Узкий временной кругозор капитализма острее всего проявляется в области глобальной экологии (я писал уже об этой проблеме в другом месте и не буду здесь повторяться) (52). Что должно делать капиталистическое общество с долговременными экологическими проблемами вроде глобального потепления или разрушения озонного слоя? В обоих случаях то, что делается теперь, проявится в виде изменений окружающей среды через пятьдесят или сто лет, но не произведет ощутимого влияния на нынешние условия. В обоих случаях есть много неуверенности и риска по поводу того, что случится, если ничего не делать.
Если руководствоваться капиталистическими правилами принятия решений, то ответ на вопрос, что надо делать для предотвращения таких проблем, вполне ясен – ничего не делать. Как бы ни были велики отрицательные последствия через пятьдесят или сто лет, их текущая стоимость, рассчитанная на основе нынешней процентной ставки, равна нулю. Если текущая стоимость будущих отрицательных последствий равна нулю, то для предотвращения этих отдаленных проблем в настоящее время не следует делать расходов. Но если через пятьдесят или сто лет проявятся очень большие отрицательные последствия, то будет уже поздно что-либо предпринимать для улучшения ситуации, поскольку все, что будет сделано в то время, сможет улучшить ситуацию еще через пятьдесят или сто лет. И тогда трезвомыслящие капиталисты – те, кто будет жить в то время, – снова решат ничего не делать. В конце концов явится поколение, которое не сможет выжить в изменившемся земном окружении, но будет уже поздно что-либо делать для его спасения. Каждое поколение будет принимать трезвые капиталистические решения, но в итоге получится коллективное самоубийство человечества.
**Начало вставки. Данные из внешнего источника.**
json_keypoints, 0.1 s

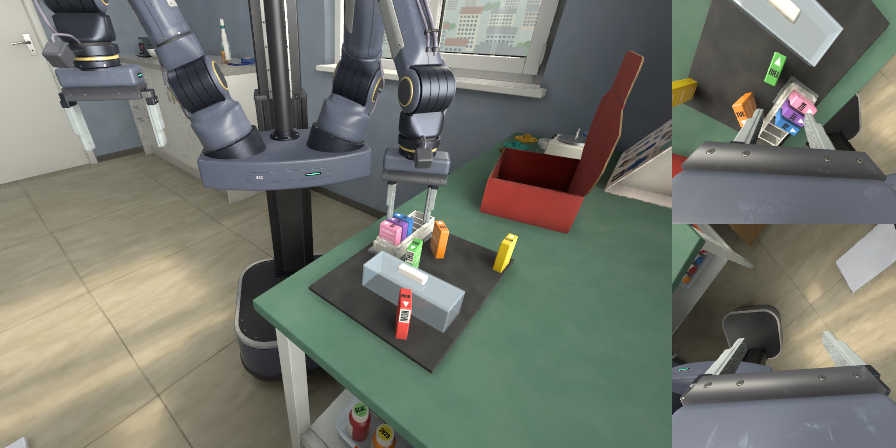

46. Shlomo Maital and Sharone L. Maital, «Is the Future What It Used to Be? A Behavioral Theory of the Decline of Savings in the West,» Journal of Socio-Economics, Vol. 23, No. 1/2, 1994, p. 10.
47. Economic Report of the President 1986, pp. 282, 336, 338.
48. Economic Report of the President 1995, pp. 306, 362-363.
49. Council on Competitiveness, «Can Credit-Happy America Be Saved?» Challenges, February 1995, p. 1.
50. «How Washington Can Stop Its War on Savings,» Fortune, March 6, 1995, p. 133.
51. «Global 500,» Fortune, August 7, 1995, p. Fl.
52. Martin Feldstein, Too Little, Not Too Much," The Economist, June 24, 1995, p. 72.